Mittendrin


Wie werden wir in Zukunft Nachrichten konsumieren? Immersive Journalism wandelt den Zuschauer zum Teilnehmer und lässt ihn ins Geschehen eintauchen.


November 2015



Immer schon war dem Journalismus daran gelegen, Geschichten so packend wie möglich zu erzählen, das Publikum mitzureißen und nicht nur Verstand, sondern auch Gefühle anzusprechen. Dazu musste es gelingen, eine Verbindung herzustellen zwischen dem Betrachter und dem Geschehen. Journalisten strebten daher seit jeher danach, möglichst nah an den Ereignissen zu sein, um Lesern, Zusehern und -hörern ein möglichst naturgetreues Abbild des Berichteten zu verschaffen. Als Ideal galt dabei immer schon, ein „Eintauchen“ in die Geschehnisse zu ermöglichen.

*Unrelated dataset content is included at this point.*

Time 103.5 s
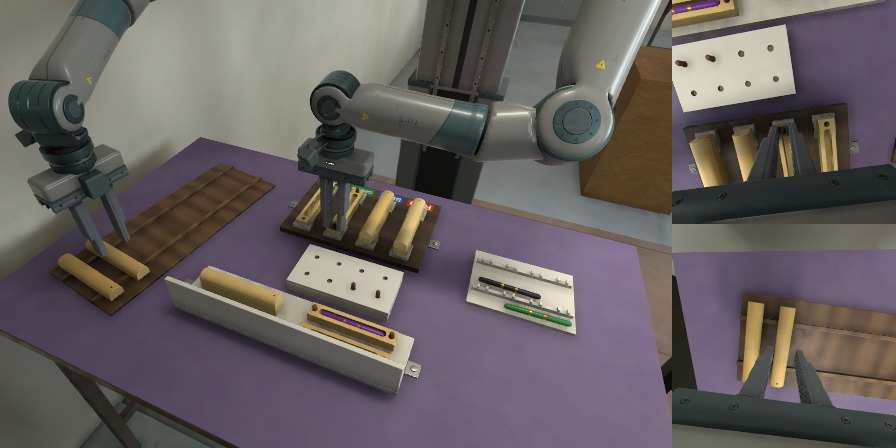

Mit den Mitteln der modernen Technologie kommt man heute diesem Ideal ziemlich nahe. Immersive Journalism nennt sich die Darstellung von Nachrichten als virtuelle Realität. Mit Hilfe einer Virtual Reality Brille wird der Zuschauer direkt in die Szene versetzt, als sei er selbst Teil des Geschehens. Immersive Journalism versetzt den Zuschauer mitten in die Story und macht ihn zum Zeugen. Der Betrachter sieht die Handlung wie live vor sich ablaufen. Geschichten werden erlebbarer, emotional berührender, weil der Zuschauer mit mehr Sinnen beteiligt ist, Ablenkungen ausgeschaltet werden und News-Stories gleichsam unmittelbar erlebt werden. Betrachter wird zum Teilnehmer, indem er in eine virtuell erzeugte Szenerie eintritt. Darin wird er typischerweise als Avatar repräsentiert und kann sich im Szenario frei bewegen und die Welt aus der Ich-Perspektive des Avatars wahrnehmen. Weil Audio- und Videomaterial der echten Welt entstammt, entsteht der Eindruck, in eine reale Szene einzutauchen. Auch die Interaktionsmöglichkeiten mit dem Dargestellten verstärken das Gefühl, sich direkt an Ort und Stelle zu befinden. Anders als bei bloß übermittelten Nachrichten besteht zudem die Möglichkeit durch Interaktion mit den Elementen der virtuellen Umgebung über Details oder den Kontext der Story mehr zu erfahren. Anders als bei Newsgames strebt der Teilnehmer dabei nach keinem Ziel, er muss keine bestimmten Aktionen ausführen, um seine Position zu verändern und Fortschritte zu erzielen. Bei Immersive Journalism geht es lediglich darum, den Teilnehmer einer Erfahrung auszusetzen. Hierbei ist er von Ereignissen betroffen, hat aber nicht unbedingt die Mittel, die Situation zu beeinflussen. Zwar kann der Teilnehmer verschiedene Standpunkte einnehmen, jedoch entfaltet sich die Story davon unbeeinflusst; die Geschichte selbst wandelt sich durch sein Dabeisein nicht.

Zweifellos ist man durch das hautnahe Erleben der Handlung näher dran am Geschehen. Schließlich werden Sachverhalte nicht nur erzählt, sie werden durch die Teilnahme- und Interaktionsmöglichkeiten auch stärker emotionalisiert. Gerade Nachrichten aus fernen Ländern fühlen sich ja oft entrückt, wenig relevant für das eigene Leben an, sodass deren Bedeutung kaum fassbar wird. Geht mit Immersive Journalism nicht aber jegliche kritische Distanz verloren? Schon heute kommt kaum noch eine Nachricht ohne Bilder aus. Zwar ist die Produktion von VR-News heute noch zu aufwendig, doch kündigt sich Immersive Journalism bereits als nächster Schritt an im Kampf um ständig schärfere Inszenierungen, um ein zunehmend abgestumpftes Publikum über Emotionen zu erreichen.